Genetic causes of central precocious puberty

Abstract

Central precocious puberty (CPP) is a condition in which the hypothalamus-pituitary-gonadal system is activated earlier than the normal developmental stage. The etiology includes organic lesions in the brain; however, in the case of idiopathic diseases, environmental and/or genetic factors are involved in the development of CPP. A genetic abnormality in KISS1R, that encodes the kisspeptin receptor, was first reported in 2008 as a cause of idiopathic CPP. Furthermore, genetic alterations in KISS1, MKRN3, DLK1, and PROKR2 have been reported in idiopathic and/or familial CPP. Of these, MKRN3 has the highest frequency of pathological variants associated with CPP worldwide; but, abnormalities in MKRN3 are rare in patients in East Asia, including Japan. MKRN3 and DLK1 are maternal imprinting genes; thus, CPP develops when a pathological variant is inherited from the father. The mechanism of CPP due to defects in MKRN3 and DLK1 has not been completely clarified, but it is suggested that both may negatively control the progression of puberty. CPP due to such a single gene abnormality is extremely rare, but it is important to understand the mechanisms of puberty and reproduction. A further development in the genetics of CPP is expected in the future.

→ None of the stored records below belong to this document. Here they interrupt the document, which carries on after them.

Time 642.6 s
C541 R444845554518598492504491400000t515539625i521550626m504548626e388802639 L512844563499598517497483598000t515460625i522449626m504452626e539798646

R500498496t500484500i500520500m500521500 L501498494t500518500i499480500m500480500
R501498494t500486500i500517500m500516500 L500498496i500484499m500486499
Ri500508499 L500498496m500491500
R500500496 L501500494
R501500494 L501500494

Keywords: DLK1; MKRN3; genetic factor; precocious puberty.

Fig. 1.

Schema of KNDy and GnRH neurons. (A) The ARC comprises KNDy neurons that contain kisspeptin, neurokinin B, and dynorphin A. Kisspeptin is released from the KNDy neurons and stimulates GnRH release from GnRH neurons. Neurokinin B plays a dual role as a stimulator of kisspeptin release; and with a short delay, expression of dynorphin A upregulates, and the activity and release of kisspeptin decreases. MKRN3 is also expressed in the kisspeptin-expressing neurons. It remains uncertain whether MKRN3 is expressed in the GnRH neurons. (B) An in vitro study showed that MKRN3 represses KISS1 and TAC3 encoding neurokinin B promoter activity, suppressing the GnRH release. (C) MBD3 is known to bind gene promoters, exons, and enhancers, and actively regulates DNA transcription. In GnRH neurons, MKRN3 interacts with and ubiquinates MBD3. Ubiquitination of MBD3 promotes DNA methylation of the GnRH promoter and suppresses GnRH transcription. MKRN3 also ubiquitinates PABPs, destabilizing GnRH mRNA and decreasing transcription of GnRH. MBD, methyl-CpG-binding domain; PABPs, poly(A)-binding proteins.

Fig. 2.

The structure of MKRN3 and known variants. MKRN3 is a zinc-finger protein comprising 507 amino acids. MKRN3 has a unique composition of several C3H zinc-finger motifs, including a motif that is rich in Cys and His residues. C3H zinc-finger domains are characteristic of ribonucleoproteins and function in RNA-binding. A RING zinc-finger domain is found in E3 ubiquitin ligase enzymes that mediates the transfer of ubiquitin from E2 ubiquitin-conjugating enzymes to target proteins. Frameshift and nonsense variants are shown above the MKRN3 structure. Missense variants are shown below the MKRN3 structure. In Japan, only p.Glu229Argfs*3 has been reported (shaded). Six variants in the 5’-upstream region have also been reported.

Fig. 3.

The structure of DLK1 and reported variants. DLK1 contains 383 amino acids and consists of an extracellular region with six epidermal growth factor-like repeats, a transmembrane domain, and a short intracellular tail. Six abnormalities in DLK1 have also been reported.

Fig. 4.

The schema of DLK1 function in the MBH. (A) DLK1 is expressed in the cell membrane of kisspeptin-expressing neurons. DLK1 interacts with NOTCH1 receptor and competes with binding by canonical-activating NOTCH ligands, blocking the NOTCH signaling. (B) It is hypothesized that defects in DLK1 excessively activate NOTCH signaling; the enhanced signaling causes abnormal cell proliferation and/or differentiation of kisspeptin neurons and the development of CPP. NICD, Notch intracellular domain.